Manca il via libera definitivo della direzione del Pd «ma il concetto fondamentale è che il dialogo è stato avviato», conclude Fico uscito sorridente dal faccia a faccia con Mattarella

ROMA - Il dialogo tra Movimento 5 Stelle e Pd «è avviato». Lo ha assicurato il presidente della Camera Roberto Fico dopo avere incontrato al Quirinale il capo dello Stato Sergio Mattarella per riferire della sua «esplorazione» tesa a verificare la possibilità di un accordo tra grillini e dem per la formazione di un nuovo governo.
Il mandato esplorativo di Fico è terminato ed ora la parola spetta ai partiti, dopo gli evidenti reciproci abboccamenti di questi giorni.
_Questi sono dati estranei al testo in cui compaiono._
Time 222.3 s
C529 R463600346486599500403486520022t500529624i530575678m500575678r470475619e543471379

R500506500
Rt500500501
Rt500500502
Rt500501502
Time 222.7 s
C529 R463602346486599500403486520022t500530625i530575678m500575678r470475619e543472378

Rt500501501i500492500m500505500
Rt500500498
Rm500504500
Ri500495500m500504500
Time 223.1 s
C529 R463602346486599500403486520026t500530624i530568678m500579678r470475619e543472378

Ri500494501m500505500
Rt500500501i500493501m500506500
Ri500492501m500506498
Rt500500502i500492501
M5S e Pd dovranno ora - con gli strumenti che hanno a disposizione (consultazione online per i grillini e direzione per i democratici) - verificare l'apprezzamento delle rispettive basi per una eventuale intesa.
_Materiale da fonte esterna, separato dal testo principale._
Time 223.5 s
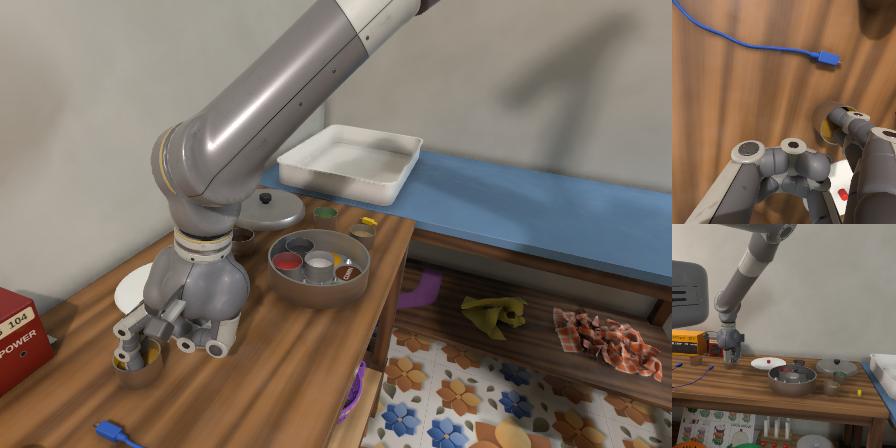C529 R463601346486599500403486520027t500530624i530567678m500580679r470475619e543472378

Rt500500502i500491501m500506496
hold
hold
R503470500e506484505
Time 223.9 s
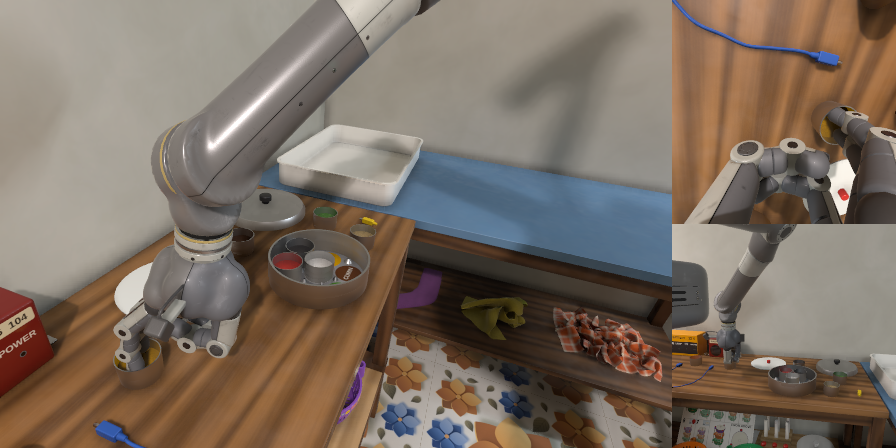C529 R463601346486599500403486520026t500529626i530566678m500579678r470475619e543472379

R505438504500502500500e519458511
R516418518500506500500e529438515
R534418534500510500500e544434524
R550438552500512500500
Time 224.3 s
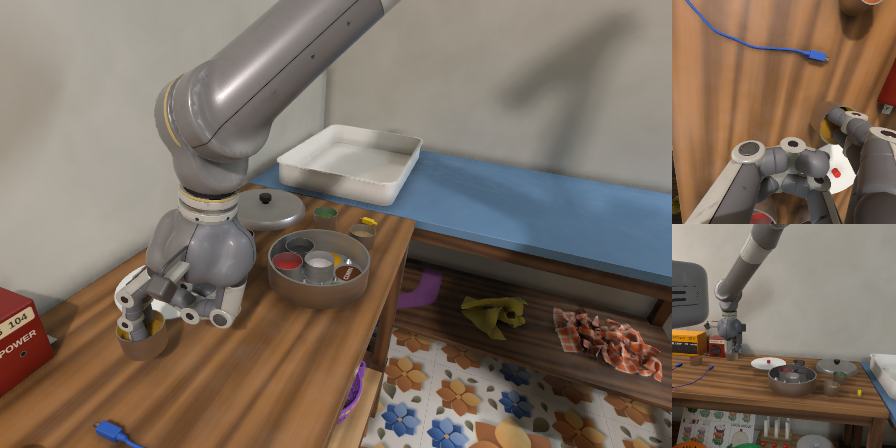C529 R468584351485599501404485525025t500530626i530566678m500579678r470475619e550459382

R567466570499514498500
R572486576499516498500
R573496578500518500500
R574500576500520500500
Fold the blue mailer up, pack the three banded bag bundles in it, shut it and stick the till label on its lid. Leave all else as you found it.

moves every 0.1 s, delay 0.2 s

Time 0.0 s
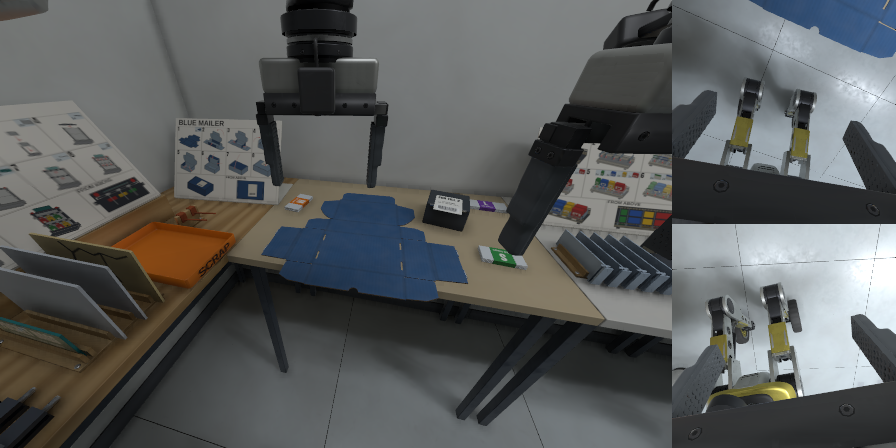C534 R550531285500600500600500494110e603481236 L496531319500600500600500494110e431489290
E' effettivamente difficile pensare che le parole di Fico siano frutto solo delle sue sensazioni, sicuramente deriveranno anche da quella che è stata l'interpretazione della situazione da parte del capo dello Stato (che certamente non ha solo aspettato la relazione del presidente della Camera ma avrà proseguito i suoi rapporti e contatti in questi giorni). Detto questo, nulla è ancora chiuso.
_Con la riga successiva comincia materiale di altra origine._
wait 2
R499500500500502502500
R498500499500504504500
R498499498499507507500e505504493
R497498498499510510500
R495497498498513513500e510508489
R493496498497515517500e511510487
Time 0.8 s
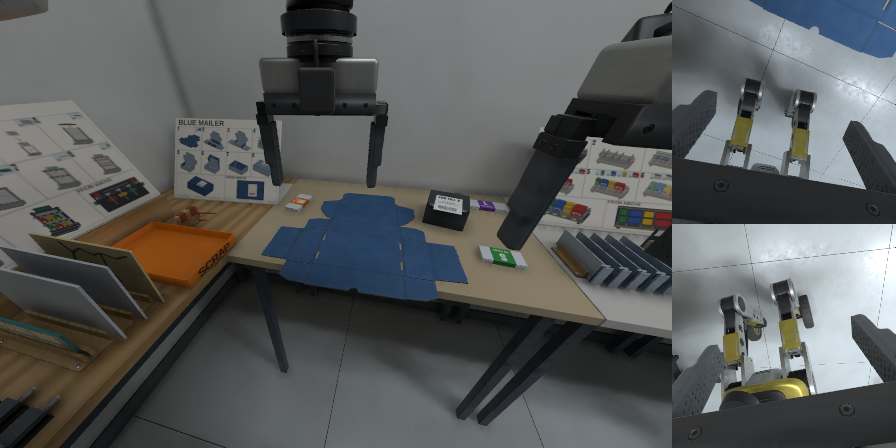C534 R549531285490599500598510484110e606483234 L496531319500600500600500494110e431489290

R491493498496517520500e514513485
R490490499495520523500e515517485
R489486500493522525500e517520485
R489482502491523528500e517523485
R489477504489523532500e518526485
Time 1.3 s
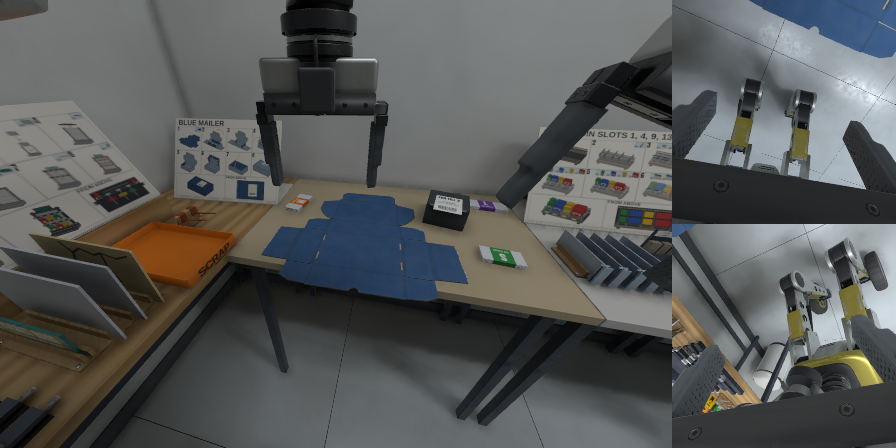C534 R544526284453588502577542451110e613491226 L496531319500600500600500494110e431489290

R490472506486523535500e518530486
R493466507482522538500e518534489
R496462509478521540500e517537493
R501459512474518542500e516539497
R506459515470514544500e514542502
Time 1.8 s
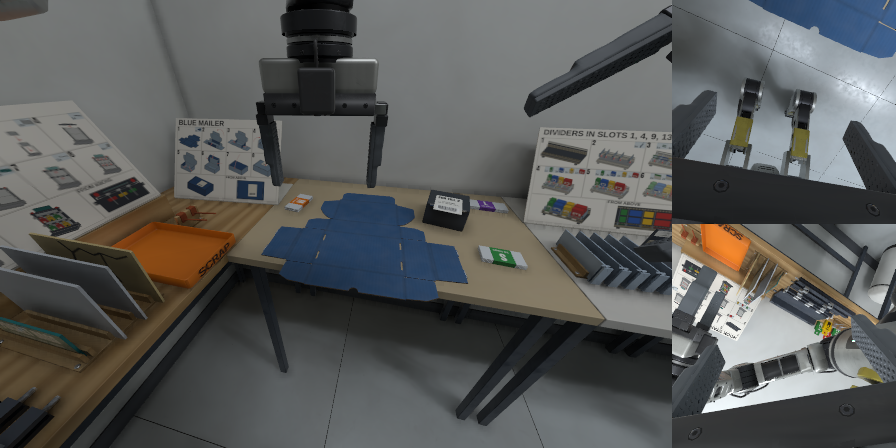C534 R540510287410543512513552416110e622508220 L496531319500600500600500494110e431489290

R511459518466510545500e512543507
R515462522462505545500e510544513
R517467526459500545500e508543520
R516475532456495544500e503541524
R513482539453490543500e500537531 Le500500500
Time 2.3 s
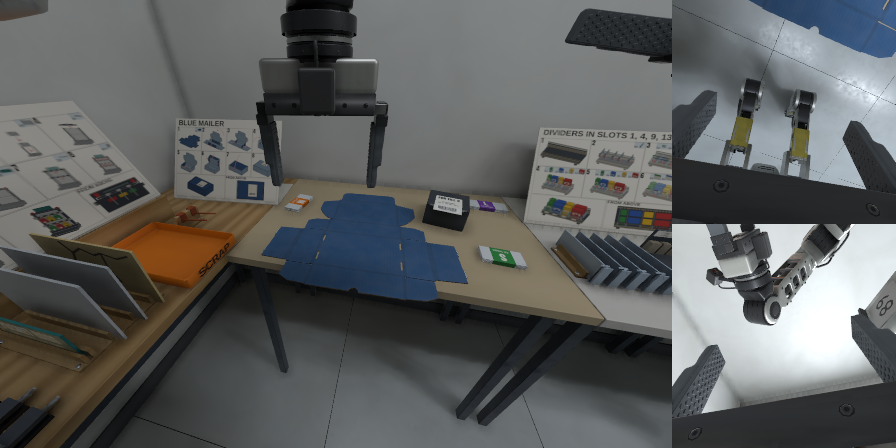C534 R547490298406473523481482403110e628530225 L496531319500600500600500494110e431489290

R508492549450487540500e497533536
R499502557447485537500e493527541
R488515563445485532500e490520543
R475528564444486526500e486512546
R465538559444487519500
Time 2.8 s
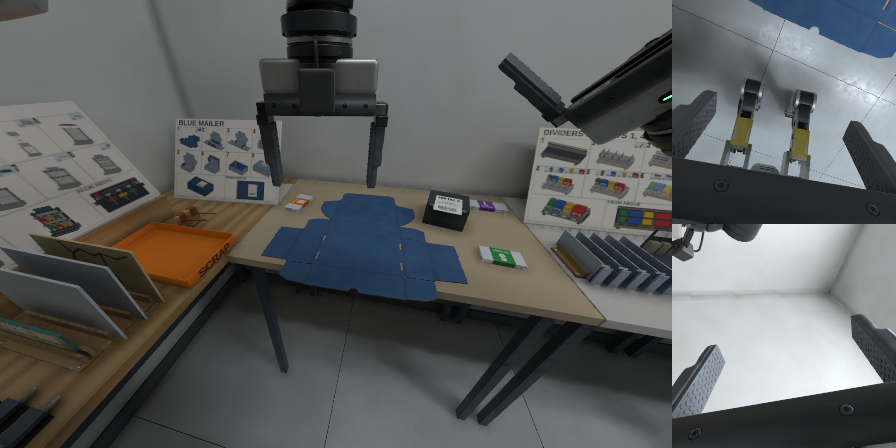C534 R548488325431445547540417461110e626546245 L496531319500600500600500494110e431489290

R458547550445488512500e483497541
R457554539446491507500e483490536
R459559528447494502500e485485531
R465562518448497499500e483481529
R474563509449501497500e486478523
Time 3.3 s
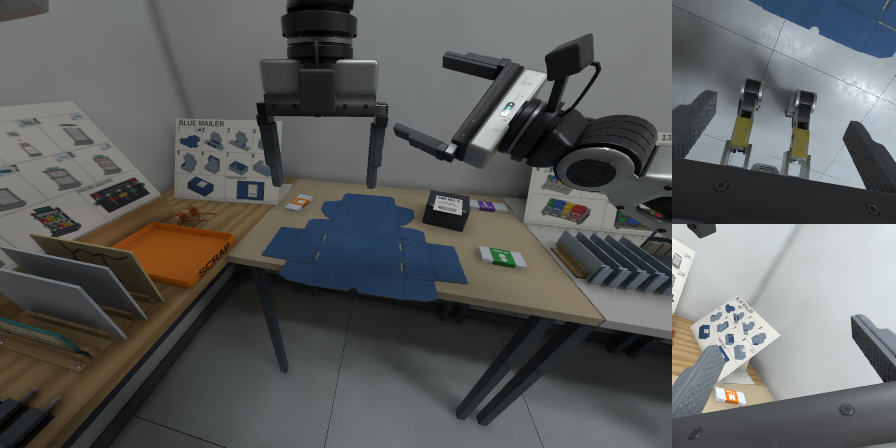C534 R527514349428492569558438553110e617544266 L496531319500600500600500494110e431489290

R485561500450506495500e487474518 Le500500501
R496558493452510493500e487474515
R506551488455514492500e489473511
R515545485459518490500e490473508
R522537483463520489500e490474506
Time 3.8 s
Luigi Di Maio, Danilo Toninelli e Giulia Grillo
Luigi Di Maio, Danilo Toninelli e Giulia Grillo (ANSA)

Parola ai partiti
Innanzitutto, così come concesso alla presidente del Senato Casellati, Mattarella aspetterà qualche giorno prima di pronunciarsi sul lavoro e sulle novità prospettate da Fico. Poi, passaggio fondamentale, aspetterà cosa succederà all'interno dei due partiti ma soprattutto quale sarà la posizione della direzione del Pd, conovocata per il 3 maggio, sull'eventuale intesa con il Movimento 5 Stelle. E' evidente infatti che sarà questo (senza dimenticare le elezioni in Friuli Venezia Giulia di domenica prossima... alla fine i partiti sono riusciti a spostare tutto dopo le consultazioni regionali, Molise compreso) il passaggio fondamentale della nuova legislatura: se dal Pd arriverà un sì ai grillini (saranno poi da valutare le condizioni che verranno poste, ma non è questo il momento) la strada verso il nuovo governo sarà in discesa. In caso contrario, con ogni probabilità - esaurite le possibilità date ai partiti di trovare accordi, di esplorare, come detto oggi in riferimento a Pd e M5S da Fico, una disponibilità in seno alle forze politiche - il capo dello Stato dichiarerà chiusa la fase consultiva (diretta e indiretta) e prenderà le sue decisioni. Quali saranno non è dato sapere, la cosa certa è che potrebbe giungere a conclusioni di sua diretta espressione dopo aver provato per settimane a spingere i partiti ad abbandonare la campagna (post) elettorale permanente e pensare all'assetto e al futuro del Paese.

Ultima chance concessa da Mattarella?
In ogni caso il presidente della Repubblica evidentemente (e ne ha forse segnali) ancora spera di venire a capo della situazione e chiudere una volta per tutte il post 4 marzo. In questo senso non è escluso che, se in questi giorni sia da M5S che da Pd dovessero arrivare segnali positivi, possa allungarsi il tempo, possa essere concesso ulteriore spazio per limare gli spigoli e concordare su una linea comune di governo. Ma, nello stesso tempo, non è escluso che questa possa essere l'ultima chance concessa da Mattarella.